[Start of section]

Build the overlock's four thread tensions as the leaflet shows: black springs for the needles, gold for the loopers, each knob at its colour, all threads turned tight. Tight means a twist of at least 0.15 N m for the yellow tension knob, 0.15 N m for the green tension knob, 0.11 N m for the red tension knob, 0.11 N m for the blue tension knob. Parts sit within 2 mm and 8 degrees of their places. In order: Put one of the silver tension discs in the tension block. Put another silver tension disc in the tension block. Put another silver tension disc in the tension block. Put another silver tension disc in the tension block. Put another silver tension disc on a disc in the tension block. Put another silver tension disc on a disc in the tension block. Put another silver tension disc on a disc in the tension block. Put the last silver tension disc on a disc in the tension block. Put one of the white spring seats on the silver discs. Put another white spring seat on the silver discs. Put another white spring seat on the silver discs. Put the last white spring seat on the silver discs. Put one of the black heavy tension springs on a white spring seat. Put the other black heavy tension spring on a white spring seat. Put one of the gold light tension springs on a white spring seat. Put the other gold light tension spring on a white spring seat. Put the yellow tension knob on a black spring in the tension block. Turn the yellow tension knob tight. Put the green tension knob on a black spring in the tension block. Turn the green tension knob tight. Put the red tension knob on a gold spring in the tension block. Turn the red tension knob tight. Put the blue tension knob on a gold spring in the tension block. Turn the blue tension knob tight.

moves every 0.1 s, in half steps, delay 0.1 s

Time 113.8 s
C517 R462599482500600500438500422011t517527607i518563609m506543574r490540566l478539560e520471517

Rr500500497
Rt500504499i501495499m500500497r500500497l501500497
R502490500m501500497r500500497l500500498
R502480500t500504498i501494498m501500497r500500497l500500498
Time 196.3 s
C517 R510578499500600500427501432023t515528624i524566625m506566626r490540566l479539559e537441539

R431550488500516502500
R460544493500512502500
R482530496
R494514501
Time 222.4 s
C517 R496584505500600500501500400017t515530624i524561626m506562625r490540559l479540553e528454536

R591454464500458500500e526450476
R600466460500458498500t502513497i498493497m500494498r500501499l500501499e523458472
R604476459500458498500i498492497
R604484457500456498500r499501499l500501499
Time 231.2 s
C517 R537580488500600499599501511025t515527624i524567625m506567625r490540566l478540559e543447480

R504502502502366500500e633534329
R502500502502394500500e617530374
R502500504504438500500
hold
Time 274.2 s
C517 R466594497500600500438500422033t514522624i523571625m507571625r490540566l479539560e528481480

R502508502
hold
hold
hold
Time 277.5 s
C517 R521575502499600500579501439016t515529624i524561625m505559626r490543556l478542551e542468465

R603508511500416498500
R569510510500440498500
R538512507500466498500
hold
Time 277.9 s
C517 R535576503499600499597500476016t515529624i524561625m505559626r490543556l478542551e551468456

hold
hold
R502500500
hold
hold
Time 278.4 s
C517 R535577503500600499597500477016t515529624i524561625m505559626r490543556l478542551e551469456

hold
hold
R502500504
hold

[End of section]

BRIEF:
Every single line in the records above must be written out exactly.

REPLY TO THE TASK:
Build the overlock's four thread tensions as the leaflet shows: black springs for the needles, gold for the loopers, each knob at its colour, all threads turned tight. Tight means a twist of at least 0.15 N m for the yellow tension knob, 0.15 N m for the green tension knob, 0.11 N m for the red tension knob, 0.11 N m for the blue tension knob. Parts sit within 2 mm and 8 degrees of their places. In order: Put one of the silver tension discs in the tension block. Put another silver tension disc in the tension block. Put another silver tension disc in the tension block. Put another silver tension disc in the tension block. Put another silver tension disc on a disc in the tension block. Put another silver tension disc on a disc in the tension block. Put another silver tension disc on a disc in the tension block. Put the last silver tension disc on a disc in the tension block. Put one of the white spring seats on the silver discs. Put another white spring seat on the silver discs. Put another white spring seat on the silver discs. Put the last white spring seat on the silver discs. Put one of the black heavy tension springs on a white spring seat. Put the other black heavy tension spring on a white spring seat. Put one of the gold light tension springs on a white spring seat. Put the other gold light tension spring on a white spring seat. Put the yellow tension knob on a black spring in the tension block. Turn the yellow tension knob tight. Put the green tension knob on a black spring in the tension block. Turn the green tension knob tight. Put the red tension knob on a gold spring in the tension block. Turn the red tension knob tight. Put the blue tension knob on a gold spring in the tension block. Turn the blue tension knob tight.

moves every 0.1 s, in half steps, delay 0.1 s

Time 113.8 s
C517 R462599482500600500438500422011t517527607i518563609m506543574r490540566l478539560e520471517

Rr500500497
Rt500504499i501495499m500500497r500500497l501500497
R502490500m501500497r500500497l500500498
R502480500t500504498i501494498m501500497r500500497l500500498
Time 196.3 s
C517 R510578499500600500427501432023t515528624i524566625m506566626r490540566l479539559e537441539

R431550488500516502500
R460544493500512502500
R482530496
R494514501
Time 222.4 s
C517 R496584505500600500501500400017t515530624i524561626m506562625r490540559l479540553e528454536

R591454464500458500500e526450476
R600466460500458498500t502513497i498493497m500494498r500501499l500501499e523458472
R604476459500458498500i498492497
R604484457500456498500r499501499l500501499
Time 231.2 s
C517 R537580488500600499599501511025t515527624i524567625m506567625r490540566l478540559e543447480

R504502502502366500500e633534329
R502500502502394500500e617530374
R502500504504438500500
hold
Time 274.2 s
C517 R466594497500600500438500422033t514522624i523571625m507571625r490540566l479539560e528481480

R502508502
hold
hold
hold
Time 277.5 s
C517 R521575502499600500579501439016t515529624i524561625m505559626r490543556l478542551e542468465

R603508511500416498500
R569510510500440498500
R538512507500466498500
hold
Time 277.9 s
C517 R535576503499600499597500476016t515529624i524561625m505559626r490543556l478542551e551468456

hold
hold
R502500500
hold
hold
Time 278.4 s
C517 R535577503500600499597500477016t515529624i524561625m505559626r490543556l478542551e551469456

hold
hold
R502500504
hold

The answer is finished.